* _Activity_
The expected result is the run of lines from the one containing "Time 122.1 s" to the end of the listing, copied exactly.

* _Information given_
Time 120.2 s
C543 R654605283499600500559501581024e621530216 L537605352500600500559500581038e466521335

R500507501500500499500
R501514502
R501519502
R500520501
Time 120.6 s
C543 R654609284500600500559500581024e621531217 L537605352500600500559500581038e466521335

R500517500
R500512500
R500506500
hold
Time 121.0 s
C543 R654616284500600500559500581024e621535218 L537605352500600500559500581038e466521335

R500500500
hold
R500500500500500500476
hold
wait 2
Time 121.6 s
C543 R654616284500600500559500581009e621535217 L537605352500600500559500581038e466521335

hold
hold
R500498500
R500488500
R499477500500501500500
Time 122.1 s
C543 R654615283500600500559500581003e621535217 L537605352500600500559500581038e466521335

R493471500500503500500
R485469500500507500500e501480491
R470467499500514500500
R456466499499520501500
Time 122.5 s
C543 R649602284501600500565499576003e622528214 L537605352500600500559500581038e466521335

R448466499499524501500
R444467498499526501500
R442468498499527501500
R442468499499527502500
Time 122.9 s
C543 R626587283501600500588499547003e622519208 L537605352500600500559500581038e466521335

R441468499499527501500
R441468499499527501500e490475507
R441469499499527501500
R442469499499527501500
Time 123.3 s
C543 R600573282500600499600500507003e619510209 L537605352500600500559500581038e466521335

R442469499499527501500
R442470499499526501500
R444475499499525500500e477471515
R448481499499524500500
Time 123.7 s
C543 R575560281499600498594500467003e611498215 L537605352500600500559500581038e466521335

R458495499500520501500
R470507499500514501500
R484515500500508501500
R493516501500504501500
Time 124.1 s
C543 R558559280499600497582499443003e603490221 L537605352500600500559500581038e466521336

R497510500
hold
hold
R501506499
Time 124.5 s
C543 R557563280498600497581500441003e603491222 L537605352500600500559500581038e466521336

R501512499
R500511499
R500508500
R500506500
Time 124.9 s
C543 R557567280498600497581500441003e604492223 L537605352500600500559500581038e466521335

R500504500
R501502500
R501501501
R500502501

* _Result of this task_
Time 122.1 s
C543 R654615283500600500559500581003e621535217 L537605352500600500559500581038e466521335

R493471500500503500500
R485469500500507500500e501480491
R470467499500514500500
R456466499499520501500
Time 122.5 s
C543 R649602284501600500565499576003e622528214 L537605352500600500559500581038e466521335

R448466499499524501500
R444467498499526501500
R442468498499527501500
R442468499499527502500
Time 122.9 s
C543 R626587283501600500588499547003e622519208 L537605352500600500559500581038e466521335

R441468499499527501500
R441468499499527501500e490475507
R441469499499527501500
R442469499499527501500
Time 123.3 s
C543 R600573282500600499600500507003e619510209 L537605352500600500559500581038e466521335

R442469499499527501500
R442470499499526501500
R444475499499525500500e477471515
R448481499499524500500
Time 123.7 s
C543 R575560281499600498594500467003e611498215 L537605352500600500559500581038e466521335

R458495499500520501500
R470507499500514501500
R484515500500508501500
R493516501500504501500
Time 124.1 s
C543 R558559280499600497582499443003e603490221 L537605352500600500559500581038e466521336

R497510500
hold
hold
R501506499
Time 124.5 s
C543 R557563280498600497581500441003e603491222 L537605352500600500559500581038e466521336

R501512499
R500511499
R500508500
R500506500
Time 124.9 s
C543 R557567280498600497581500441003e604492223 L537605352500600500559500581038e466521335

R500504500
R501502500
R501501501
R500502501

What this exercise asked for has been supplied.